Cassie, on the other hand continues to journey and find her brother through the dangerous streets and forests with The Others‘ army hovering around. While walking on a highway, Cassie finds a group of people dead on the streets, she looks for anything helpful on the way but gets shot by someone afar. Wounded but determined to find her brother, Cassie then runs as far away as possible but got knocked out. She wakes up in a room not familiar to her, wound tended and drugged for her recovery. As she tries to get up and take off, her savior then approaches and the two made an understanding that she needs to rest and recover before she can leave, but Evan Walker played by the hunky Alex Roe-Brown is keeping secrets from her as she finds her gun in his house which Walker denied of its existence when she found her. They then have a cat and mouse chasing incident until Cassie thinks Evan has a good intention for her, saving her from revealing herself from The Others. This is where things get romantic in an unnecessary way. The treatment begins to shift as a romance film in a Twilight kind of way. Chloe Moretz embodies a strong woman in most of her films, especially Kick-Ass but here, she seems helpless when it comes to the guys. You get that she’s only in her high school years but she’s supposed to be the big sister type of thing and even with the romance coming in the way, her priority is to find her brother first. But Cassie is vulnerable when it comes to Evan, she felt weak around him and can’t find the urge to resist until she found out his true identity: he’s one of The Others. But arrived on Earth way before the ones attacking them did. This made Cassie angry and leave Evan and go on her own to save her brother but Evan warned her that that isn’t the real army who got Sammy.

With the training they’ve been having, Ben Parish aka Zombie with his team is dispersed for combat, ordered to kill The Others with the help of the goggles the army provided. But they were too much for them, as they go for cover, their teammate Ringer decides to remove her trackers, other members of the team including Zombie jumped when they saw Ringer having a parasite on attached to her brain. Everyone panicked but Ringer insists that she’s not one of The Others, Zombie then tries to calm everyone and removed his tracker also. Surprisingly for them, Zombie also has a parasite on attached to his brain. Then they realized that the army isn’t really the army, they are The Others and the reason why they keep sending kids to war is because they might have a better chance of convincing them and also the humans will likely have second thoughts on killing children because of our emotions.
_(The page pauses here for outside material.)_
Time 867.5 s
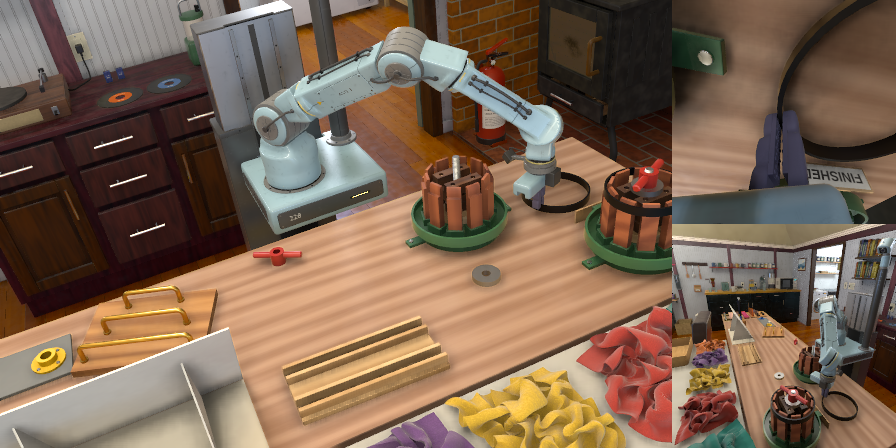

Then they removed all of their trackers and decided to run but Zombie left Sammy at the base so he needs to come back.

Cassie made her way into the base of the army and killed the sergeant in charged of testing the new recruits. She then bumped into Ben who just escaped from being killed. They get Sammy and try to escape the base which Evan Walker surprisingly destroys  bit by bit and is about to explode in a big way. Cassie, Sammy and Ben successfully escapes with the help of Ringer and their friends while Evan is nowhere to be found. This is just a start of a planned trilogy so off course, the main man of the army escapes too.

The 5th Wave is obviously a blockbuster material, with a science-fiction genre, big CGI effects and Chloe Moretz as its lead. But it turned out to be disappointingly boring. The shifting from sci-fi to romance is unnecessary, there’s too much problem to deal with and taking a minute to be romantic shouldn’t be one of its priorities. The twists might make sense in all of its questionable start but in the end it didn’t matter because you found no thrill being in front of what should be a suspenseful movie experience. While there’s a lot of potential here, how they decided to put the romance in an inappropriate way is a let down.

Also, one does need to know that this is a first of a planned trilogy, yes that isn’t an excuse to make things slow but the selling point here is Moretz, though you might expect and wanted bigger action sequences and more thrilling scenes as it teased in the trailers, it failed to deliver the goods of a decent sci-fi film.

20 The 5th Wave

2 OUT OF 5 STARS

2 Stars

“The 5th Wave” is now showing in Philippine cinemas nationwide also in 2D/4Dx from Columbia Pictures Philippines. Rated PG by the MTRCB.